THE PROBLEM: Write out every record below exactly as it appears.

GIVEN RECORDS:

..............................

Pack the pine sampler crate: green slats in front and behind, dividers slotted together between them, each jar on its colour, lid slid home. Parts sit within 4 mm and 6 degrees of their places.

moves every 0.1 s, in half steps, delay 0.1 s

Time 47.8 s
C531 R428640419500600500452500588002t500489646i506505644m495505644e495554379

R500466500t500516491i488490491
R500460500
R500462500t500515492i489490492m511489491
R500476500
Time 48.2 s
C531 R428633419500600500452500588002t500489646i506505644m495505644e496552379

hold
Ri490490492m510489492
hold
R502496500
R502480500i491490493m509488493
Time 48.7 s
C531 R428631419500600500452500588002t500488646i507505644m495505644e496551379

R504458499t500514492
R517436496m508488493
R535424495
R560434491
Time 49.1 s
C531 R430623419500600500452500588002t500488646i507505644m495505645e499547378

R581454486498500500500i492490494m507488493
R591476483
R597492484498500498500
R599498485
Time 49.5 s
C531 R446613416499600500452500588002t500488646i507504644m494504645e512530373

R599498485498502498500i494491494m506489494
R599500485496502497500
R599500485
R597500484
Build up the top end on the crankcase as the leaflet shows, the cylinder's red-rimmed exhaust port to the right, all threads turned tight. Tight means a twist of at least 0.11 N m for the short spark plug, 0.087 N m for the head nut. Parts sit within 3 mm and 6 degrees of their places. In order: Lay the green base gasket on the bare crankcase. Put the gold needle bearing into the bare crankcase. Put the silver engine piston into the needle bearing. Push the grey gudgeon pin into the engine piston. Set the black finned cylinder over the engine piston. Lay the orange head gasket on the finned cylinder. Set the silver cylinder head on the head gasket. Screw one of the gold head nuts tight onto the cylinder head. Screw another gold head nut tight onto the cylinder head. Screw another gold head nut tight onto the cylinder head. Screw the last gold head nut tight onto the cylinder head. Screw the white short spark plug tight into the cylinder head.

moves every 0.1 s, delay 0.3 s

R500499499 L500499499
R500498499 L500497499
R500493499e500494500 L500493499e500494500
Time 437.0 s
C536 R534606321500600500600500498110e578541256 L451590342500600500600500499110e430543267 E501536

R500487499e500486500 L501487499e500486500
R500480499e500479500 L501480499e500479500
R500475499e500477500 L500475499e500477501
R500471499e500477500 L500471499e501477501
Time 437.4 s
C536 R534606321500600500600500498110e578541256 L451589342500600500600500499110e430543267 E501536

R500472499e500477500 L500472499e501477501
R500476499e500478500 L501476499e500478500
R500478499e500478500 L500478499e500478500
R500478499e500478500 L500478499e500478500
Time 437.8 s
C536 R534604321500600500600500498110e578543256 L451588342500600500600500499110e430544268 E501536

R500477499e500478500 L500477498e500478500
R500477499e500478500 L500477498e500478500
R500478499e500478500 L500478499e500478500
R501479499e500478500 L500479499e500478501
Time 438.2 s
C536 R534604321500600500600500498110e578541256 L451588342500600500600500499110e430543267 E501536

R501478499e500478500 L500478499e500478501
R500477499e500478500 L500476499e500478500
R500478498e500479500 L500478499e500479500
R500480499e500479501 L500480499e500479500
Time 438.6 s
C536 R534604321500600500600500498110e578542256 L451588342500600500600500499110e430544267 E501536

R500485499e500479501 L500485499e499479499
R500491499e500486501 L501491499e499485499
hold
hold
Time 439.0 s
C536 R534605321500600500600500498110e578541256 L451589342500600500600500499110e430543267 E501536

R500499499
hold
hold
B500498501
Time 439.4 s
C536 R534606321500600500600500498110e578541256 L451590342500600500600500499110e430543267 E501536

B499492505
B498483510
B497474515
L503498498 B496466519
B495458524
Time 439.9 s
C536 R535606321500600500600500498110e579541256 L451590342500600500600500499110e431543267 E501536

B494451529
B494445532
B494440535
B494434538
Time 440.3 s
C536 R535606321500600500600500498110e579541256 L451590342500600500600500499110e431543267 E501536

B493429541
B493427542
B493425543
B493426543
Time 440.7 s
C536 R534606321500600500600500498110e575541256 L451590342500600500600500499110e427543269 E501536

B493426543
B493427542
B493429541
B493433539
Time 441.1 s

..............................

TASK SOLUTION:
Pack the pine sampler crate: green slats in front and behind, dividers slotted together between them, each jar on its colour, lid slid home. Parts sit within 4 mm and 6 degrees of their places.

moves every 0.1 s, in half steps, delay 0.1 s

Time 47.8 s
C531 R428640419500600500452500588002t500489646i506505644m495505644e495554379

R500466500t500516491i488490491
R500460500
R500462500t500515492i489490492m511489491
R500476500
Time 48.2 s
C531 R428633419500600500452500588002t500489646i506505644m495505644e496552379

hold
Ri490490492m510489492
hold
R502496500
R502480500i491490493m509488493
Time 48.7 s
C531 R428631419500600500452500588002t500488646i507505644m495505644e496551379

R504458499t500514492
R517436496m508488493
R535424495
R560434491
Time 49.1 s
C531 R430623419500600500452500588002t500488646i507505644m495505645e499547378

R581454486498500500500i492490494m507488493
R591476483
R597492484498500498500
R599498485
Time 49.5 s
C531 R446613416499600500452500588002t500488646i507504644m494504645e512530373

R599498485498502498500i494491494m506489494
R599500485496502497500
R599500485
R597500484
Build up the top end on the crankcase as the leaflet shows, the cylinder's red-rimmed exhaust port to the right, all threads turned tight. Tight means a twist of at least 0.11 N m for the short spark plug, 0.087 N m for the head nut. Parts sit within 3 mm and 6 degrees of their places. In order: Lay the green base gasket on the bare crankcase. Put the gold needle bearing into the bare crankcase. Put the silver engine piston into the needle bearing. Push the grey gudgeon pin into the engine piston. Set the black finned cylinder over the engine piston. Lay the orange head gasket on the finned cylinder. Set the silver cylinder head on the head gasket. Screw one of the gold head nuts tight onto the cylinder head. Screw another gold head nut tight onto the cylinder head. Screw another gold head nut tight onto the cylinder head. Screw the last gold head nut tight onto the cylinder head. Screw the white short spark plug tight into the cylinder head.

moves every 0.1 s, delay 0.3 s

R500499499 L500499499
R500498499 L500497499
R500493499e500494500 L500493499e500494500
Time 437.0 s
C536 R534606321500600500600500498110e578541256 L451590342500600500600500499110e430543267 E501536

R500487499e500486500 L501487499e500486500
R500480499e500479500 L501480499e500479500
R500475499e500477500 L500475499e500477501
R500471499e500477500 L500471499e501477501
Time 437.4 s
C536 R534606321500600500600500498110e578541256 L451589342500600500600500499110e430543267 E501536

R500472499e500477500 L500472499e501477501
R500476499e500478500 L501476499e500478500
R500478499e500478500 L500478499e500478500
R500478499e500478500 L500478499e500478500
Time 437.8 s
C536 R534604321500600500600500498110e578543256 L451588342500600500600500499110e430544268 E501536

R500477499e500478500 L500477498e500478500
R500477499e500478500 L500477498e500478500
R500478499e500478500 L500478499e500478500
R501479499e500478500 L500479499e500478501
Time 438.2 s
C536 R534604321500600500600500498110e578541256 L451588342500600500600500499110e430543267 E501536

R501478499e500478500 L500478499e500478501
R500477499e500478500 L500476499e500478500
R500478498e500479500 L500478499e500479500
R500480499e500479501 L500480499e500479500
Time 438.6 s
C536 R534604321500600500600500498110e578542256 L451588342500600500600500499110e430544267 E501536

R500485499e500479501 L500485499e499479499
R500491499e500486501 L501491499e499485499
hold
hold
Time 439.0 s
C536 R534605321500600500600500498110e578541256 L451589342500600500600500499110e430543267 E501536

R500499499
hold
hold
B500498501
Time 439.4 s
C536 R534606321500600500600500498110e578541256 L451590342500600500600500499110e430543267 E501536

B499492505
B498483510
B497474515
L503498498 B496466519
B495458524
Time 439.9 s
C536 R535606321500600500600500498110e579541256 L451590342500600500600500499110e431543267 E501536

B494451529
B494445532
B494440535
B494434538
Time 440.3 s
C536 R535606321500600500600500498110e579541256 L451590342500600500600500499110e431543267 E501536

B493429541
B493427542
B493425543
B493426543
Time 440.7 s
C536 R534606321500600500600500498110e575541256 L451590342500600500600500499110e427543269 E501536

B493426543
B493427542
B493429541
B493433539
Time 441.1 s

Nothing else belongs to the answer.